Being naturally concerned, PETA published an open letter, in which it claimed, “Public condemnation was swift after disturbing video footage was released showing penguins scrambling in terror after being paraded in front of a screaming Penguins-Flyers audience at Heinz Field and in close proximity to ear-splitting fireworks. A crowded arena is no place for animals, and as evidenced by the overwhelmingly negative response to the penguin promotion, it’s clear that the public does not support the abuse of animals for human entertainment. … It’s inherently stressful for wild animals – who naturally shun contact with humans and are extremely sensitive to environmental changes – to be hauled around, used as props, and exposed to noisy crowds, with or without explosives going off.”

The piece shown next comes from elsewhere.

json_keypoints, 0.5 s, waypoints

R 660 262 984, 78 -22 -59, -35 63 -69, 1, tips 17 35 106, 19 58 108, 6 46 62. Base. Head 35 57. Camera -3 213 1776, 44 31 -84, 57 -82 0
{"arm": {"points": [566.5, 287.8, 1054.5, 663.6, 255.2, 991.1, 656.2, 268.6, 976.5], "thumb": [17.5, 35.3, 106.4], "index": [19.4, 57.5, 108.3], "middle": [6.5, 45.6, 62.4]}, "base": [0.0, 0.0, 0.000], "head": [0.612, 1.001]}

The Pittsburgh Zoo, which supplied the animals at the NHL’s request, responded that the penguins are “very comfortable around people and noises.” So, whom are we to trust with the penguins’ welfare, the concerned and therefore knowledgeable liberal activists, or those stupid, stupid zoo people? There seemed to be little doubt among the media, especially Pittsburgh’s ABC affiliate, WTAE, which reported PETA’s complaint with all the prominence and authoritativeness with which it might treat the condemnation of a popular restaurant by the board of health.
A modicum of journalistic skepticism should have led any news editor to notice from the content of PETA’s letter that the group’s concerns were baseless, and therefore not newsworthy. For starters, there was no swift condemnation, nor any “overwhelmingly negative response” other than that in the letter itself. PETA’s claim that there was some massive, spontaneous viewer outrage is simply untrue.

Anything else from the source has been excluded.